Already, he sounds like a dedicated corruption hunter. I’m coming after perps. Since he has traveled extensively around the local block, he has a better than fair idea of where the dark corners are, the hiding places are, and who the big players are. He is a corruption fighter to be taken seriously. It makes sense for a man of his pedigree to take aim at corruption in Guyana; the returns could be astounding, if not ironic. A case of righteous street justice coming to pass, I say. Many of them. If I were in the employ of the PPP, I would be shaking my boots. There is a simple reason: few are the folks who did business with the PPP, or for the PPP Govt, who can claim clean hands. The higher they are elevated, the more precarious their perch. Mr. Mohamed has an additional asset that is priceless, and it comes in two parts. He has a long familiarity with skeletons, and he has old skills at detecting where they are buried. Past work programmes have a way of turning out to be beneficial when least expected, due to the turn of events, which no one can predict.

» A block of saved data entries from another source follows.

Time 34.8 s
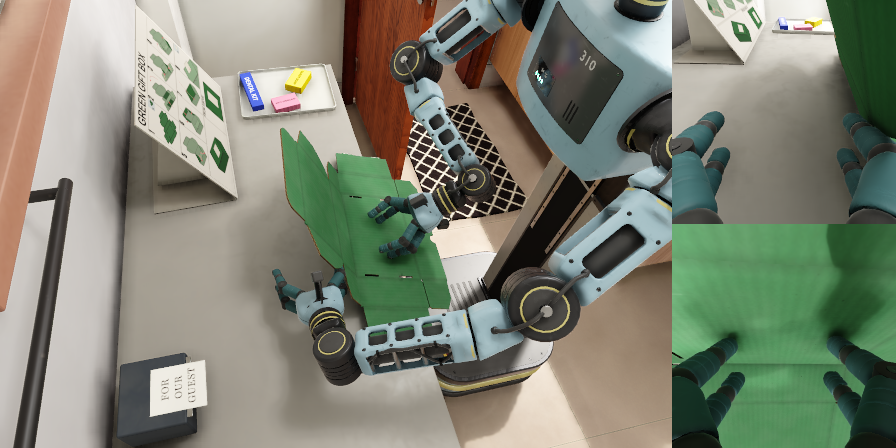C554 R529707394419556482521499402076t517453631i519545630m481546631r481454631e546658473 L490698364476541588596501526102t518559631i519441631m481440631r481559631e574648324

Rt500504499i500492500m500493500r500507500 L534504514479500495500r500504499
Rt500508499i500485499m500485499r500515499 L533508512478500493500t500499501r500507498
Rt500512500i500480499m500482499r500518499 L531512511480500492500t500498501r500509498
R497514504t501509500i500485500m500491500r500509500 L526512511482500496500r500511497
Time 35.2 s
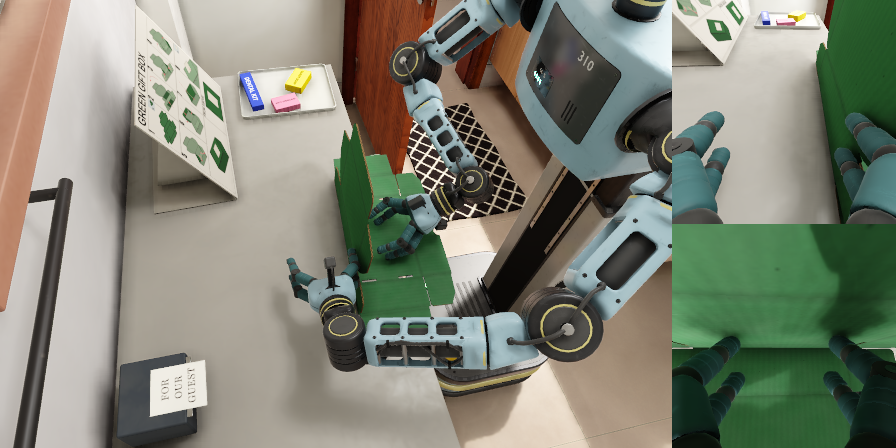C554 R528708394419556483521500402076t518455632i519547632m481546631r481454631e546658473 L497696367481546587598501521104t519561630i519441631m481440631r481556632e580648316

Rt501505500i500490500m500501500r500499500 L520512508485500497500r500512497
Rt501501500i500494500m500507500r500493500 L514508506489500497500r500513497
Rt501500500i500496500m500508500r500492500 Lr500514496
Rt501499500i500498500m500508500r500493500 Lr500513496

Aside from giving high priority to being a corruption stalker, Mr. Mohamed has shown some first glimpses of the statesman that he can be. Say what? Statesman and Azruddin Mohamed don’t belong on the same planet, much less in the same phrase. But there he was proving that he is more seasoned than he looks, that he has a head on his shoulders, and that he can be his own man. Let’s there be no more of the regular, old “chaos” in parliament. Let there be the calmness that could go a long way in fostering the beginnings of cooperation. Hear! Hear! For he is jolly peculiar fellow. A man of surprises, which makes me pause, and think that this newcomer, this chap that has been dismissed as an amateur, just may be able to hold his own with the older boys, and the bigger boys and girls, who know a thing or two about tying up proceedings in and out of parliament.
Question for the local parliamentary cognoscenti: when was the last time that anyone in parliament made a call for calm and cool heads? Has the Speaker who has shown a sudden exuberant propensity for effervescent loquacity? How about someone from the old and grizzled battalions? The one manning the PPP side of the parliamentary ditches (they made it that way, I submit). Or, the other lost battalion of superstars from the PNC struggling to find footing and their way out of the gloom of their tightly and remorselessly suffocating Petrified Forest. Whatever those two political old lions didn’t do, or weren’t capable of doing, the fast and furious Mohamed is manifesting that he is already on the job, and is quickly getting the hang of it. He could go places.
The Chinese may say that Guyanese are living in interesting times. But the Americans are the ones calling the shots here. In observing Mohamed, Jr., I can’t help recalling that prearranged, smooth-as-silk passage to Bridgetown, and what was the bargain struck there. Have the Americans shown the WIN leader the wisdom of working with them? Intriguing how the Washingtonians went from being hard against him to finding ways to work with him. Even more intriguing was how the US lent its demanding voice to the chorus of diplomatic calls for the Speaker (and PPP leadership) to cut the baloney and get moving on the Leader of the Opposition election. When Americans speak, the previously hard-of-hearing in the PPP hierarchy always listen up, straighten up, and jump up. Yes, Excellency. Consider it done, Excellency.
Last, in considering the renewed, reinvigorated Azruddin Mohamed, I find myself pondering, who he is really working for, other than for himself. And the Guyanese people, of course.